The last person out before the Nahn swarm hit the university had locked the doors to the Huxley Building. The lock posed no more of an obstacle to Unit 27 than it had the Nahn. The glass shattered into glittering dust. The squad filed into the lobby and spread out, covering the corridors and mezzanine, civilians safe at the center of the circle, overlapped by scramble fields.
“Dr. Singh?”
Tejendra started. He had been scanning around the re
ception area—the signs, the desks, the vending machines, the notice boards, the computer monitors, the architectural light fitting in the main stairwell, the leather sofas, the low tables, and the magazines from fifteen years ago left where they had been set. Dust lay thick. Cobwebs had collected in the corners and between the bars of the staircase handrails and in the intricate spaces of the designer chandelier, which had once presumably looked like a waterfall of light. But there was none of the peeling paint, the stripped wood, the lifting floor, the broken windows, and the invading mold and plants of dead cities. The place looked as though it had been entirely undisturbed by the nanotech apocalypse and the intervening fifteen years.

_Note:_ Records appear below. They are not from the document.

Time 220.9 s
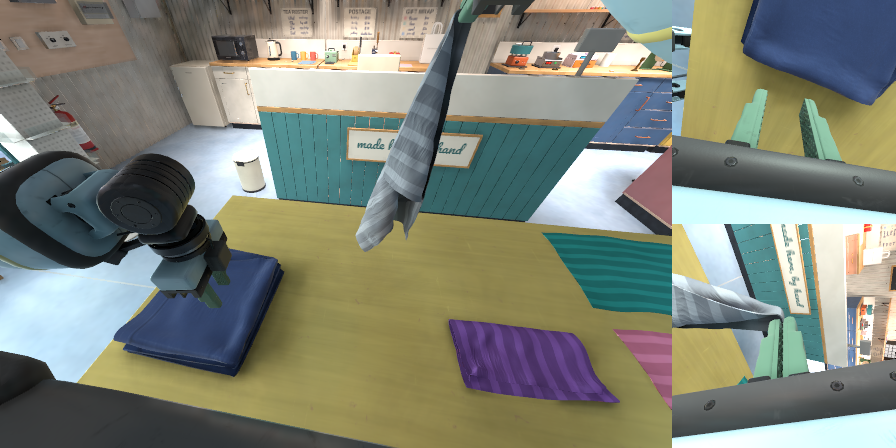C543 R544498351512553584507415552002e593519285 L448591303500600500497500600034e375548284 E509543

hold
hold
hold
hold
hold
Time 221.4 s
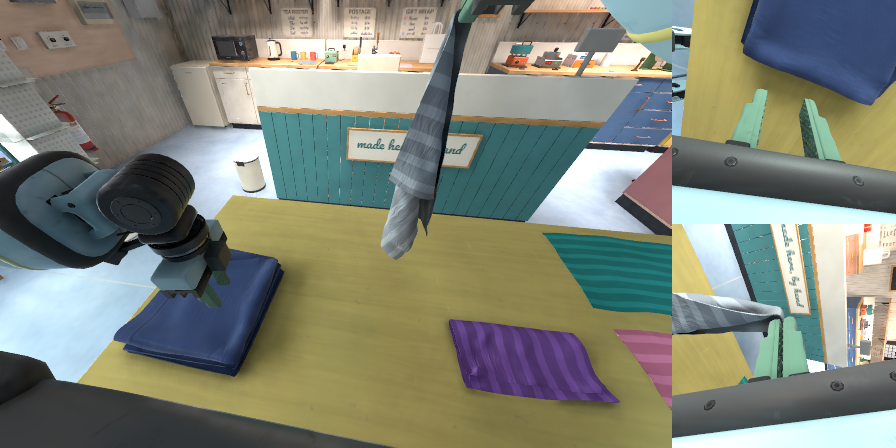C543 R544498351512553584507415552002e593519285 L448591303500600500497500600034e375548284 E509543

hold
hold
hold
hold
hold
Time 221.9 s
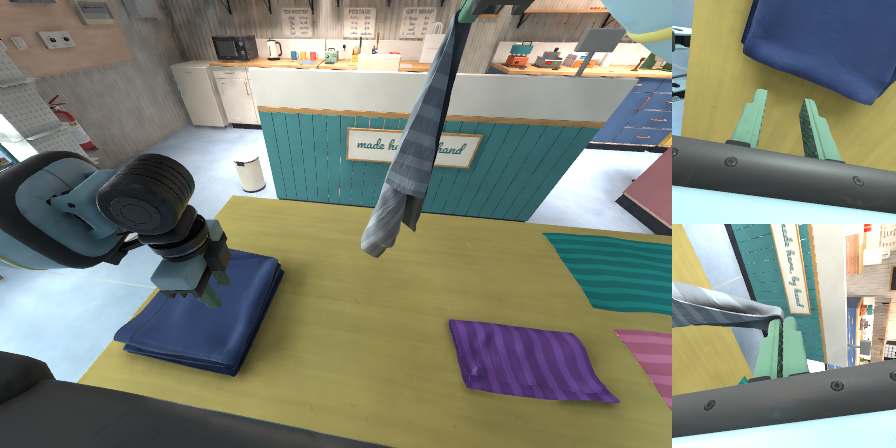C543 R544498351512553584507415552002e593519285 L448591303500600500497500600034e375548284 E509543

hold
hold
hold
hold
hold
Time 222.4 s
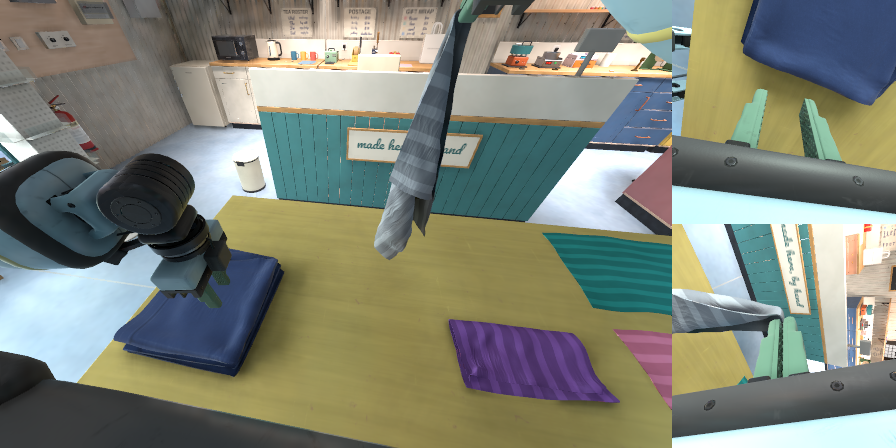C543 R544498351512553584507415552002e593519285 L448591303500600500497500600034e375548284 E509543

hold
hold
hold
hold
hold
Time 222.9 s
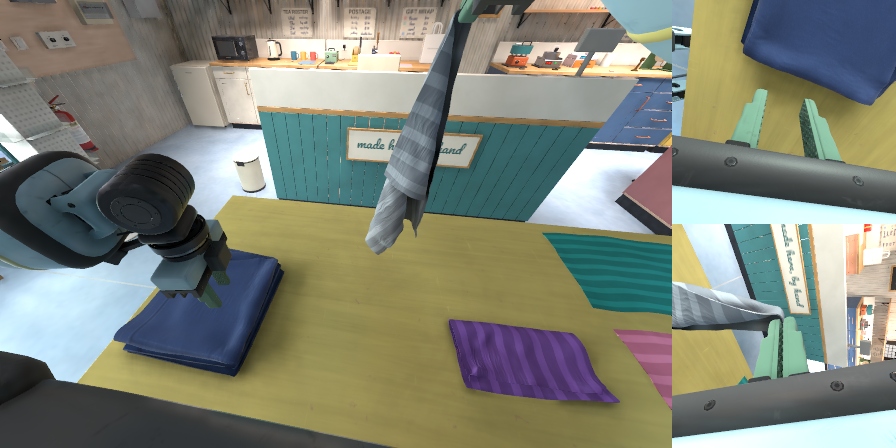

It was the smell that froze Everett to the spot. It was not foul, or rotting, or moldy. It was clear and distinct. It smelled of Huxley, a hundred times. Everett knew that every building has its own distinctive smell: the locker room at Bourne Green, Ryun's kitchen, his own house. You smelled it best and clearest after you had been away after term or on vacation. Smell memory is short, but it's powerful. Electricity, shiny paper, printer ink, books, overheated coffee, paper cups, toilet cleaner…thought. Thought had a smell, like electricity, but more thrilling, more dangerous. Thought smelled like a storm, like a summer morning, like unexpected snow. All these Everett smelled locked up inside this Huxley Building, and they took him out across worlds to the Huxley Building in the Imperial he knew. Colette Harte, spooning low-calorie sweetener into her coffee; Paul McCabe, when he was a smiling bumbler with a Northern Ireland accent; his dad.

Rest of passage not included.